6/10
Above average replicant.
3 February 2007
Warning: Spoilers
This version (1978) follows the general outline of the earlier version (1956) but suffers from being still another remake in what appears to be a recent cascade of replicants. Talk about pods.

What happens is that these pods grow from seeds that have drifted down from outer space. The seeds produce pods that grow into imitations of individuals human beings, with all of the details of the original but without any emotions such as love or hate. The pods finally seem to win.

Right away, there are questions about just how this business works. At least in this version we know what happens to the old, original bodies when they're replaced. They turn into some ashen fluff that's thrown out with the garbage. The 1956 version left that manhole uncovered.

And yet this one is pretty cavalier with the dynamics of podification too. Both versions show that the target person has to be asleep in order for the pod to replace him or her. But in neither version is it clear that the pods must be in physical proximity to the victim. Much is made here of the victim putting the evil flower next to his bed so it can more easily take over while he's asleep. But sometimes, as in the case of Elizabeth (Brooke Adams), she falls asleep out in the middle of nowhere and her replica arises from nearby reeds, where no pod has ever had any reason to tread.

And this version, unlike the earlier one, has scenes that suggests thin slimy tendrils must creep up a victim's arm and into his sleeping nose and eyes in order to complete the process. At other times the tendrils are evidently superfluous.

Then too, if the replicants are as they say, devoid of emotion, well then how do they -- well, reproduce? Do they pollinate?

Now, this movie, like the successful pods, is a replicant too. But it's not bad for what it is. There's a playful element to the script and the direction that reflects its Zeitgeist, as did the original. If the 1956 version was all about a small community in which everyone knew and trusted everyone else, and everyone was kind and generous, and the conformity was stultifying but satisfying, that's kind of what the 1950s were like -- full of what Emile Durkheim called mechanical solidarity.

Eighteen years that happened to encompass the 1960s is a long time between an original and a remake. And this update is bound to a particular location, San Francisco, a big beautiful wide-open city, not an encapsulated village. The ludic spirit informs this later version, so the script has several jokes in it. When a formless, lifeless dead body with some revolting attributes appears in a mud bath, the proprietress (Veronic Cartwright) warns the others, "Don't touch it! You don't know where it's been!" As if it were a stray cat.

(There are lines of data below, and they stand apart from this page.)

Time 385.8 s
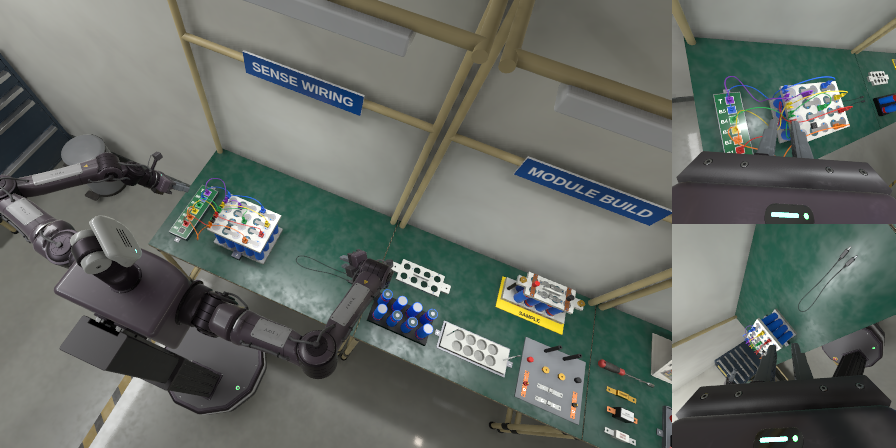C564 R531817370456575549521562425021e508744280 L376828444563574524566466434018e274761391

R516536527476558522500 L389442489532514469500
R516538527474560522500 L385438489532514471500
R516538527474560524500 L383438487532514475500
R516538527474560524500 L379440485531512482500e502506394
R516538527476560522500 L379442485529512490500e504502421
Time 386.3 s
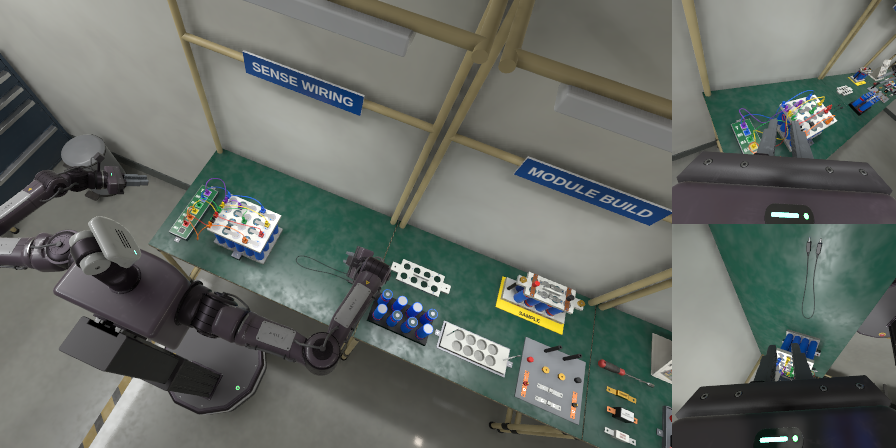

In the original, a treacly Spanish song leads Matt Binnell (Kevin McCarthy there, Donald Southerland here) to believe that anyone listening to such beautiful music must be human. Here, the music Bennell hears is "Amazing Grace" on the bagpipes. That piece is a commercial and artistic cliché by now, but it wasn't in 1974. The fad for the hymn on bagpipes may well have been started by the piper who played every Saturday night at The Edinburg Castle on Geary. Kevin McCarthy, by the way, has a cameo as the guy who flops on the hood of Southerland's car and screams, "They're coming! You're next!" And the director of the 1956 version, Don Siegel, appears as a taxi driver who is a pod person.

San Francisco is a strangely tolerant city and is probably the most suitable American place to develop a contrast between ordinary citizens and those who are emotional black holes like the pod people. Example. An acquaintance of mine, Waldo, who appeared as an extra in this movie, was a successful artist in Berkeley and while I was chatting with him about his work, which IMHO was pretty good, he described how he got his ideas. Whenever he had an interesting dream he would wake up and quickly sketch the images and take a few notes. To wake him up, he wore around his head a band that had jingly bells sewn onto it, in the belief that when he dreamed his head rolled around more actively. His wife, sitting next to him on the couch, remarked laconically, "I guess it works if you say so, Waldo, but it still feels a little weird to sleep next to a guy with bells on his head." She didn't CARE that Waldo wore a fool's cap to bed, and neither would anyone else. That's what I mean when I described the city as tolerant of alternative approaches to life. Nobody cared if Harvey Milk was gay or the Emporer Norton claimed to rule California or a Viennese weight lifter was elected to the post of governor. In 1982 one of the candidates for a city office was a male transvestite, Sister Boom Boom, who wore a miniskirted nun's outfit and sported garish makeup and high heels. Her platform? "Nun of the above." She was on the ballot as an official candidate. You can see, I hope, that there could hardly be a greater contrast between some of these people and the pods. I wouldn't have wanted the remake to be filmed anywhere else.

The movie is a good remake but not without its flaws. Why does it have to end so pessimistically? And that pig-like squeal with which converts point out the unconverted is a bad idea. It's unpleasant to listen to and unsubtle. In the novel the pods sensibly gave up because resistance was too strong. They floated back into space. That kind of discretion is sometimes a perfectly reasonable way to get out of a tight spot.